Counting the total and favorable numbers of outcomes
constituting the specified number of objects sampled with replacement from the
finite population is important to calculate the probability of
favorable events. Excel software is commonly available in the desktop or the
laptop and is an important means to calculate the discrete probability
distribution. I take an example from my Statistical Note 17, and will show how
calculate the discrete probability distribution with replacement using Excel
function. Refer to that note for conceptual clarity on using the tree diagram
and formula to calculate the Binomial Distribution probability.
EXCEL Function
Excel software has a ‘Formulas’ tab, which has ‘Insert
Function’ command under ‘Function Library’ group. Select ‘BINOM.DIST’ function
from the list of all function. The ‘BINOM.DIST’ formula has four fields that
look like - BINOMDIST(number_s,trials,probability_s,cumulative) as shown in
Diagram 1.
Diagram 1: Selection of ‘BINOM.DIST’ function in Excel Data Worksheet
Diagram 2 shows the BINOM.DIST function
arguments using the dataset. The field ‘Number_s’ takes the number of
successes in trials. In this example, this field takes the value from zero to two
vegetarians. Because, in the sample of two participants there could be no
vegetarian, one vegetarian or two vegetarians selected. In this calculation,
one vegetarian in two independent draws of participants has been used as shown
in the cell B3 of the table as well as the
function argument box and the dataset 1 in Diagram 2.

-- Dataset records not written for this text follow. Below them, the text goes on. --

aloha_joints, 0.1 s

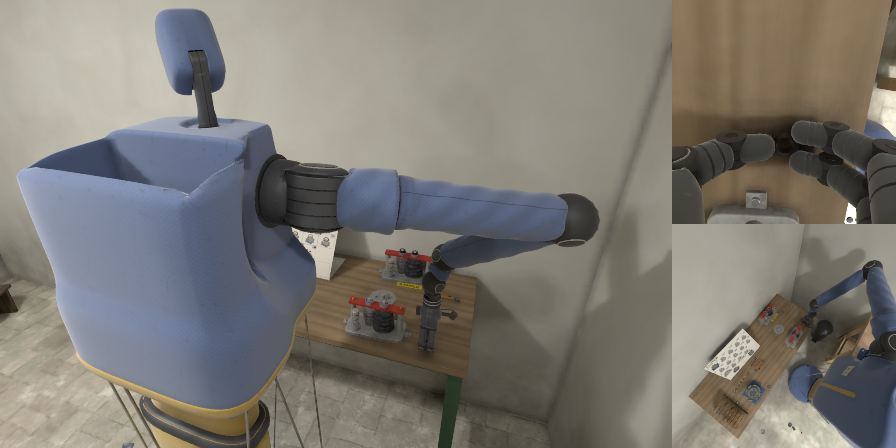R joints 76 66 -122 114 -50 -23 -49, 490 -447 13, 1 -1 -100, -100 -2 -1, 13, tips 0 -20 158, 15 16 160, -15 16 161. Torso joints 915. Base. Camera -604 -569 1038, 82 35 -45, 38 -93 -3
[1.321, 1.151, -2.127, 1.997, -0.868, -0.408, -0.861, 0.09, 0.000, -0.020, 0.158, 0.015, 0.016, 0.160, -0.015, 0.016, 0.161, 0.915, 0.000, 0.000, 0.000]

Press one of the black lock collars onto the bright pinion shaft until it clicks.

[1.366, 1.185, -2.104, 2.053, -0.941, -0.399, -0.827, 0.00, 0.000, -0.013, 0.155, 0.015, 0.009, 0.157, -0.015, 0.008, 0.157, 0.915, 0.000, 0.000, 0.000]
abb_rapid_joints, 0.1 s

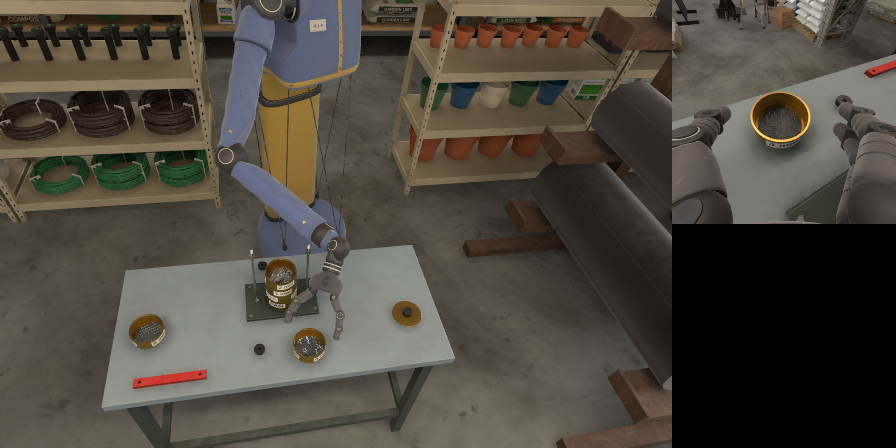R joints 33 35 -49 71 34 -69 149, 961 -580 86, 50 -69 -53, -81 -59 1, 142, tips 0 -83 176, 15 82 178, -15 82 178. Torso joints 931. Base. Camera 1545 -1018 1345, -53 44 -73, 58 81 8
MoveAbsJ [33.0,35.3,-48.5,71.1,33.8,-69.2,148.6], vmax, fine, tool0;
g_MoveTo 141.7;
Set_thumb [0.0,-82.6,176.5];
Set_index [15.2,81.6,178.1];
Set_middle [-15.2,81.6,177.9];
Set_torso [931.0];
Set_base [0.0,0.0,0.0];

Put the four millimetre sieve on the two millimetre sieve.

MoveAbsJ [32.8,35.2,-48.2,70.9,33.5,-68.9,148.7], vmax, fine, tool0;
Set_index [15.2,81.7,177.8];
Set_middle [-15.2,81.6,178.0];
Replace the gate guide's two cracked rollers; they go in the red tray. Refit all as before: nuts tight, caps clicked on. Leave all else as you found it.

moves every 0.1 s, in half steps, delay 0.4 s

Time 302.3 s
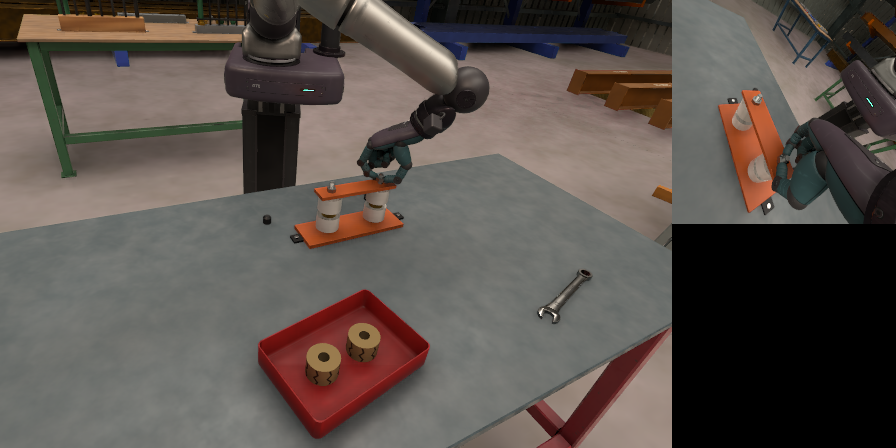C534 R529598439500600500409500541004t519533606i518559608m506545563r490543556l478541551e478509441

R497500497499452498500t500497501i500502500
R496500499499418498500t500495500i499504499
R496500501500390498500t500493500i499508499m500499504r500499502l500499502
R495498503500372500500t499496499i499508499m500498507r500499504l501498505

Diagram 2: ‘BINOM.DIST’ Function Arguments
Using Dataset in Excel Worksheet and using ‘FALSE’ logical value in the
field ‘Cumulative’
The field ‘Trials’ is the number
of independent trials. In this example, two participants were drawn
independently and shown in Diagram 2 in the field of the function argument box.

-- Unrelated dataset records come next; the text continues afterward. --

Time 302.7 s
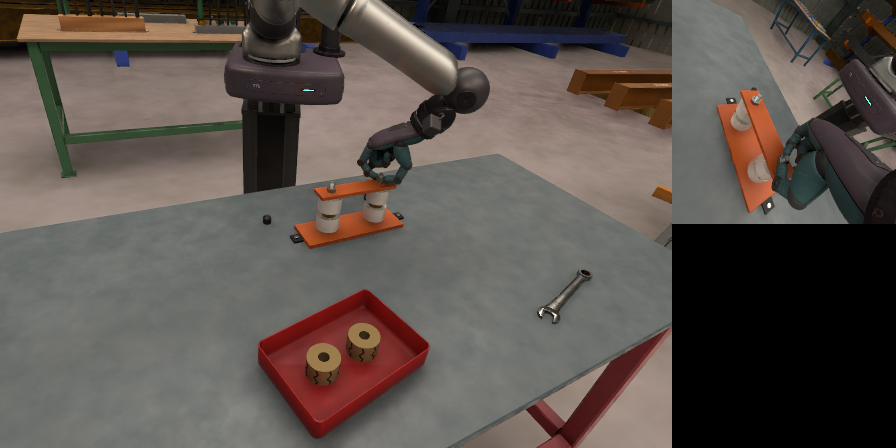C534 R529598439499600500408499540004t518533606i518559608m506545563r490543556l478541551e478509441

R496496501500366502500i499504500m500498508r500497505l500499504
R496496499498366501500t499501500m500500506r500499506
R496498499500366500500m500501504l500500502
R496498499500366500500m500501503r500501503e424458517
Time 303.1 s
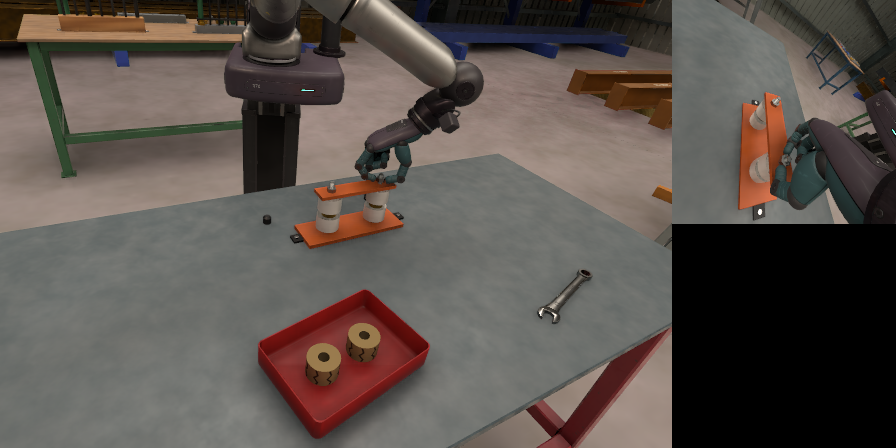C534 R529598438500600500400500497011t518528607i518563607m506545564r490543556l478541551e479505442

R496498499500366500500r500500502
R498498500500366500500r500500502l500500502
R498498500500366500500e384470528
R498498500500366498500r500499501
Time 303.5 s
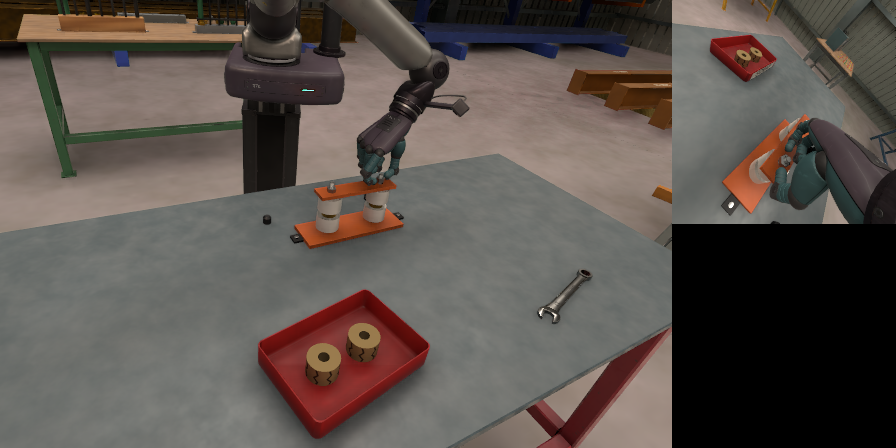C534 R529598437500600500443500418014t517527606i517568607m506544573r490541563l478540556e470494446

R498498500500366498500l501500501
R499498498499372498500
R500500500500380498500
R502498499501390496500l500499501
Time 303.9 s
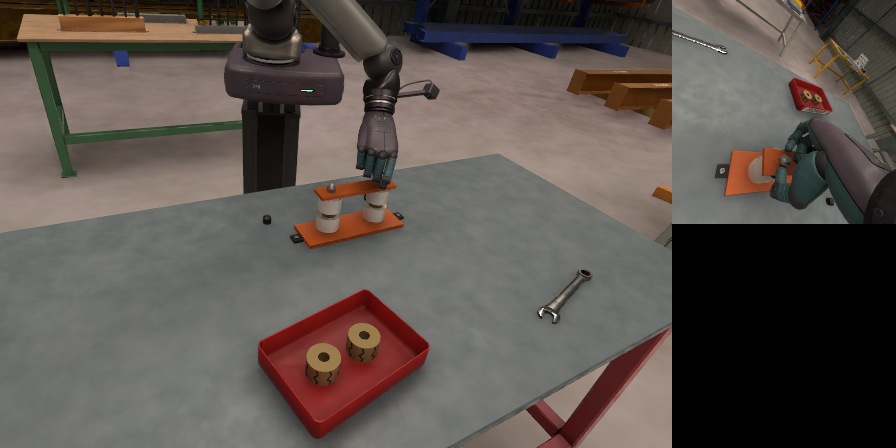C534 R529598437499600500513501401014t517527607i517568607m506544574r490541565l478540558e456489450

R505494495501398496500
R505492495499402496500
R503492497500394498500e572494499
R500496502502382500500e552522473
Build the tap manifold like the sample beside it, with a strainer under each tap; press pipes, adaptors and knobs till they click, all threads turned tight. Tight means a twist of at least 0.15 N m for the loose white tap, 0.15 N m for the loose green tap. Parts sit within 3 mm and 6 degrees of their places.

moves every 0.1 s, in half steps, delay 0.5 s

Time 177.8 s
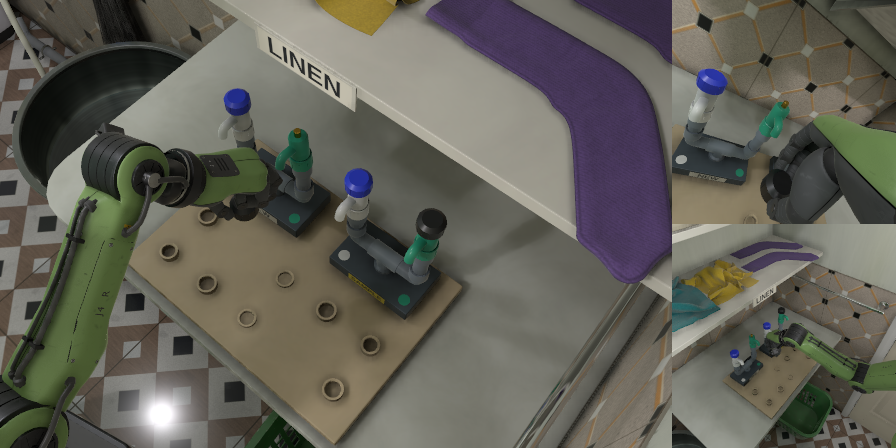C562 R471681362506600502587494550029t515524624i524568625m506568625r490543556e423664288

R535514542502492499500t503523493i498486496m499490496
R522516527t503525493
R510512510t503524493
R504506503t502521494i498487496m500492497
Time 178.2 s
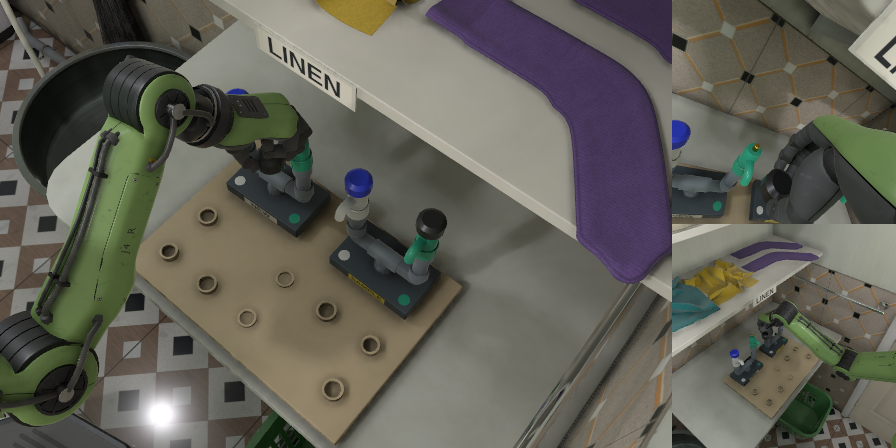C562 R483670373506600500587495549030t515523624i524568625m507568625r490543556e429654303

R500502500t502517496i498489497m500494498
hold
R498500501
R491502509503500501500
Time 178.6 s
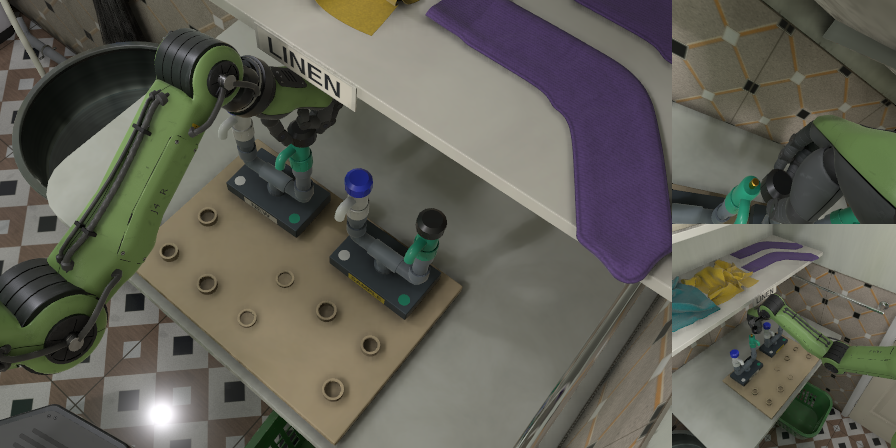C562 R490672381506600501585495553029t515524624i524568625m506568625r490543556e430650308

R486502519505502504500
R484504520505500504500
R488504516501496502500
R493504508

The field ‘Probability’ is the probability of
success on in any individual trial. A probability value lies between 0 and 1.

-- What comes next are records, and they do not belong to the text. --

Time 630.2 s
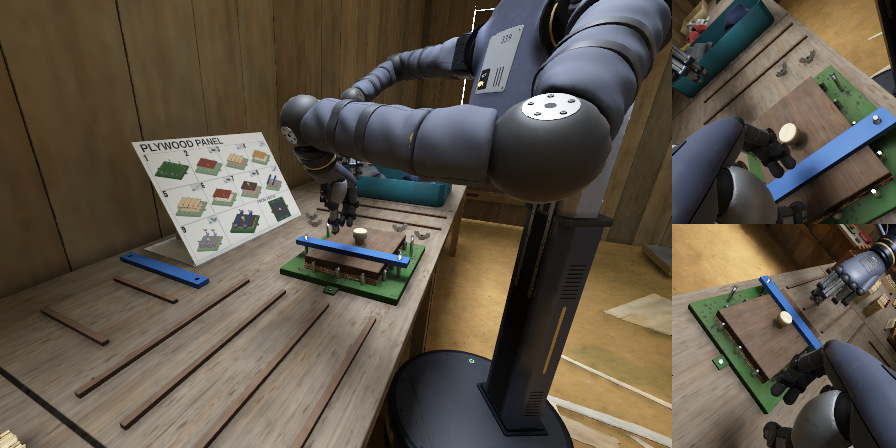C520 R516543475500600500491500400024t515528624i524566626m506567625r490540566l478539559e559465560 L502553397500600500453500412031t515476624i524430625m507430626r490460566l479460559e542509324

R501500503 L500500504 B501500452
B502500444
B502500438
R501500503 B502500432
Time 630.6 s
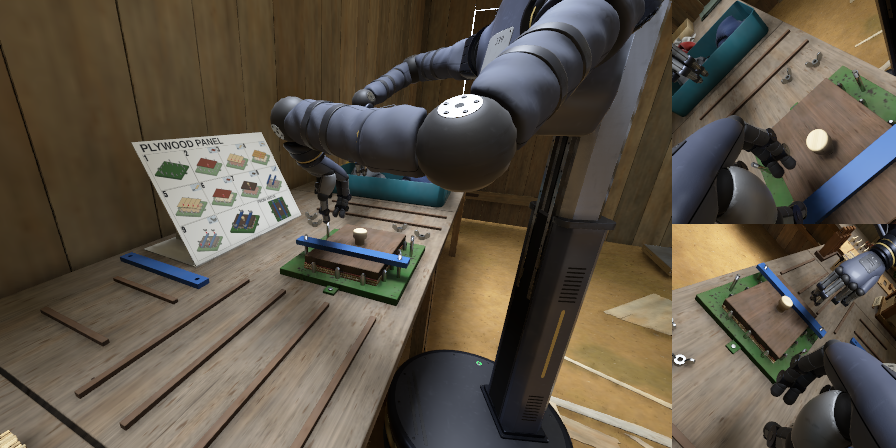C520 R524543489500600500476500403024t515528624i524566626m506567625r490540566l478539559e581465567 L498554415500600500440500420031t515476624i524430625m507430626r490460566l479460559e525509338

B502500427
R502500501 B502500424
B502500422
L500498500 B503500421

In this example, 18 out of 40 participants were vegetarians so that the
probability of a vegetarian is 0.45. It is shown both in the field with the
cell number N52 of the function argument box as well as the dataset in Diagram
2.
The field ‘Cumulative’ is a logical value that
determines the form of the function. If ‘Cumulative’ is ‘FALSE’, ‘BINOM.DIST’ calculates
the probability mass function (PMF), which gives the probability associated
with the value assigned to the field ‘Number_s’ as the number of successes. It
is shown in both the function argument box and the dataset with the cell value
N53 in Diagram 2.
Fixing all four fields in the function arguments, ‘BINOM.DIST’
function calculated the PMF equal to 0,495. It means that there is 49.5 percent chance that one of
two participants sampled with replacement will be a vegetarian. This is equal to the value manually
calculated in my Statistical Note 17.
The cumulative distribution function (CDF) is another
important probability calculation. If the field ‘Cumulative’ takes the
value TRUE, the ‘BINOM.DIST’ results in the CDF, which gives the probability up
to the number of successes mentioned in the field ‘Number_s’. In this example,
the probability upto 1 vegetarian selected is the sum of probability of no
vegetarian or non-vegetarian selected in both samples and the probability of
one vegetarian selected between two participants sampled. The logical value
‘TRUE’ is used an shown in both the function argument box and the dataset with
the cell value ‘N53’ that gives the CDF equal to 0.7975 as shown in Diagram 3.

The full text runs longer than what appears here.